Le satellite a été lancé le 3 décembre 2015. Il a dû faire six fois le tour de Terre pour prendre de l'élan, poussant son orbite de plus en plus loin, jusqu'à s'éjecter enfin vers son repaire définitif : le point de Lagrange numéro 1. Un coin tranquille où l'on ne subit pas le magnétisme terrestre et où l'attraction de la Terre compense celle du Soleil ; l'idéal pour une orbite stable.
Deux mois et demi plus tard, les deux cubes ont été lâchés. Ils sont désormais libres de leurs mouvements, théoriquement affectés seulement par la gravité… et donc le passage des ondes gravitationnelles. Puis on a aligné le laser, et commencé les mesures en mars.
Quels sont les résultats ?
Bilan : c'est tout bon ! Le système de «traînée compensée» marche bien et permet d'annuler les micro-dérangements que subit le satellite dans l'espace, comme les rares collisions avec des poussières. Les autres forces résiduelles qui s'exercent sur les masses d'épreuve sont très limitées – un peu de pression due à l'évacuation progressive du gaz dans le satellite, quelques variations de température… Mais le mouvement, ou plus précisément «l'accélération des masses d'épreuve due aux perturbations», est plus faible que prévu, se réjouit Stefano Vitale de l'Université de Trente. On le mesure à l'échelle du femtomètre (10-15 mètre).

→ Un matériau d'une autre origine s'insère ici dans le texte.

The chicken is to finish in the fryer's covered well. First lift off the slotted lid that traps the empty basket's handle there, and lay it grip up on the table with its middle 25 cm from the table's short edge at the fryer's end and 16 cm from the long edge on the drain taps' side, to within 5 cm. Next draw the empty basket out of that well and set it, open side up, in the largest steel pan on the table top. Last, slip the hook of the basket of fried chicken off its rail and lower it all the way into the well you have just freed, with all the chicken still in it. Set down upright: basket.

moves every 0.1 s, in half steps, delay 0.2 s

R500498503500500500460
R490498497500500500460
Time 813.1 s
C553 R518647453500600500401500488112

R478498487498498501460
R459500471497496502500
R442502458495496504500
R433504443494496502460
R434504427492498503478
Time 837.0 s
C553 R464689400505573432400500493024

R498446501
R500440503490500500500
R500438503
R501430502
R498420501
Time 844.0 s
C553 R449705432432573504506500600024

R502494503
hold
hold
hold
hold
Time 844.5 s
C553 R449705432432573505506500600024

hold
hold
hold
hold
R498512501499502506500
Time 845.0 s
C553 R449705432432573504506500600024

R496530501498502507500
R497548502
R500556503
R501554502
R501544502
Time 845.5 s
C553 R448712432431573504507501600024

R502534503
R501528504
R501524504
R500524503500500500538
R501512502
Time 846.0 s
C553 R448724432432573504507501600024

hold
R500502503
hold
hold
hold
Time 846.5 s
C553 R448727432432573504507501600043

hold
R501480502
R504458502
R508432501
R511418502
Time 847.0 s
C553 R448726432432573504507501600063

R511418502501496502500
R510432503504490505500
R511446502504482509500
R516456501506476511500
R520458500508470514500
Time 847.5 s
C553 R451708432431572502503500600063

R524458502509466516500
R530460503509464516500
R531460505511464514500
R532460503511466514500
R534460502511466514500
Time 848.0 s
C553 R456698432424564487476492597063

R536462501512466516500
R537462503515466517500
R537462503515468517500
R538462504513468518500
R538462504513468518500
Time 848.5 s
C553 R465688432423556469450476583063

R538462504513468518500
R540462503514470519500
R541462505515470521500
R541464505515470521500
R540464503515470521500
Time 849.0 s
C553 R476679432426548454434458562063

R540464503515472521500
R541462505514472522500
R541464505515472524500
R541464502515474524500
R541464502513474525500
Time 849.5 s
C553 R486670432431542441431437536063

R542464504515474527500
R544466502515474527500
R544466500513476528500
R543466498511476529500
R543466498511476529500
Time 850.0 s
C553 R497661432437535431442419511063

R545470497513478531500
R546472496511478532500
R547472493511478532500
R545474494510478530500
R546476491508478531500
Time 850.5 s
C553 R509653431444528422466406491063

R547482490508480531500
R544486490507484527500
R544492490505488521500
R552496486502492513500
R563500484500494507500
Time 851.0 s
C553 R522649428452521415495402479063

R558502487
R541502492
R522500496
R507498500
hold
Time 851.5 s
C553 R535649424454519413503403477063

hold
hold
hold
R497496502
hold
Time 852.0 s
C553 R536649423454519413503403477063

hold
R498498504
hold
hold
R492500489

Devant les tableaux de données qui sont arrivés dans les bureaux européens, «on a eu un sourire grand comme ça», raconte Stefano Vitale en tirant son index d'une oreille à l'autre. Le côté français de l'équipe Lisa Pathfinder, hébergé par le laboratoire Astroparticule et cosmologie (Université Paris Diderot / CNRS / CEA / Observatoire de Paris), était tout autant surpris de l'excellence des résultats. «On s'attendait à avoir des trous et des bonds partout» dans la courbe de bruit de fond, entend-on à Paris Diderot… Mais elle s'avère miraculeusement belle et lisse (à part dans les plus petites fréquences, où les investigations sur la cause du bruit de fond sont toujours en cours).
En noir, les exigences théoriques de bruit de fond auxquelles doivent se limiter Lisa Pathfinder et eLISA. En gris, bleu et rouge, les mesures effectuées à bord de Lisa Pathfinder. Plus la courbe est basse, plus les mesures sont précises : mieux c’est. La courbe rouge est trop haute à cause d’un problème d’alignement des masses d’épreuve. La courbe bleue suit la résolution de ce petit souci.
Les exigences en termes de précision des mesures étaient relativement relax pour Lisa Pathfinder, et plus strictes pour eLISA. Mais le satellite de test a déjà atteint le niveau souhaité pour eLISA les doigts dans le nez. «Dans quelques mois, on sera probablement encore meilleurs», prédit-on à Paris Diderot.
Aujourd’hui déjà, l’ESA s’estime donc «prête à faire le grand saut» vers eLISA au niveau technologique. Reste à entretenir les compétences acquises, et s’assurer que les experts qui ont conçu ce bijou technologique restent dans les parages ou forment des padawans jusqu’à la fabrication d’eLISA, qu’on n’attend pas avant les années 2030. D’ici là, Lisa Pathfinder sera prêté aux Américains de la Nasa cet été, puis repassera sous commandement européen pour des tests «plus risqués» à partir d’octobre, et jusqu’en 2017.